How many times can you subtract 7 from 83, and what is left in the end? - You can subtract 7 from 83 as often as you want, and every time there is 76 left.

First basic rule of engineering mathematics: All series converge against the first term.

"Evidence" of the following kind is popular:

Theorem: A cat has at least nine tails.

Proof: No cat has eight tails. A cat has more tails than no cat. So a cat has at least nine tails.

The negation of a false statement is not always a true statement. For example, the statement "This sentence contains six words" is incorrect, but its negation "This sentence does not contain six words" is also incorrect.

Finally, some elements of \ ({\ mathbb {W}} \) that cannot be clearly assigned to any of the previous classes:

"Do you know the joke about the stochastic?" - "Probably."

In the middle of the mathematical lecture, one of the people present raised his hand and shouted: "I have a counterexample for what you are talking about!"

"What about your friend, the mathematician?" "I left her. I call her and she tells me that she is in bed and is struggling with 3 strangers! "

American mathematicians discovered a new whole number. It's somewhere between 27 and 28. You don't yet know how it got there or what it's doing, but it seems to behave very strangely when you put it in some equations.

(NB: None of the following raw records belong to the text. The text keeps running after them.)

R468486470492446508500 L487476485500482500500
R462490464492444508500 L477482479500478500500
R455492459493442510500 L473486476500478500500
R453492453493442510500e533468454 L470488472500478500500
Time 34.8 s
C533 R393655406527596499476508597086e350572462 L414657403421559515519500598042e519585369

Two mathematicians in a bar argue about the mathematical level of education of the average citizen. The one who thinks that most people are stupid and have no idea has to go to the bathroom. In the meantime the other one calls the waitress and tells her that he will ask her something later and that she should answer "a third x to the power of three".

After patiently telling her about it several times, it seems to work to a certain extent, and as she leaves she mumbles to herself: "One-third, six-high, three, one-third, high, ..." The friend comes back, and the other says: "I'll prove to the waitress afterwards that that most people understand something about mathematics. ”When the waitress is clearing the dishes, he asks her about the antiderivative of x2. She answers casually: "A third x to the power of three." The friend is completely off his socks, his worldview collapses. And as she leaves, the waitress says over her shoulder: "Plus any constant."

There are three kinds of mathematicians: those who can count to 3 and those who cannot.

### literature

 Ahrens, W .: Mathematicians anecdotes. Teubner Leipzig, 1940.

 Beutelspacher, A .: "I was always bad at math ...". Vieweg Braunschweig / Wiesbaden, 1996.

 Cremer, H .: Carmina Mathematica. YES. Mayer Aachen, 1972.

 Dudley, U .: Mathematics between madness and wit. Birkhäuser Basel, 1995.

 Ehlers, A .: Dear Hertz! Physicists and mathematicians in anecdotes. Birkhäuser Basel, 1994.

 Hornschuh, H.-D .: Humor around mathematics. Manz, 1989.

 Kracke, H .: Math-musical puzzle. Dümmler Bonn, 1992.

 Radbruch, K .: Mathematical traces in literature. Scientific Book Society Darmstadt, 1997.

 Wille, F .: Humor in Mathematics. Vandenhoeck & Ruprecht Göttingen, 1984.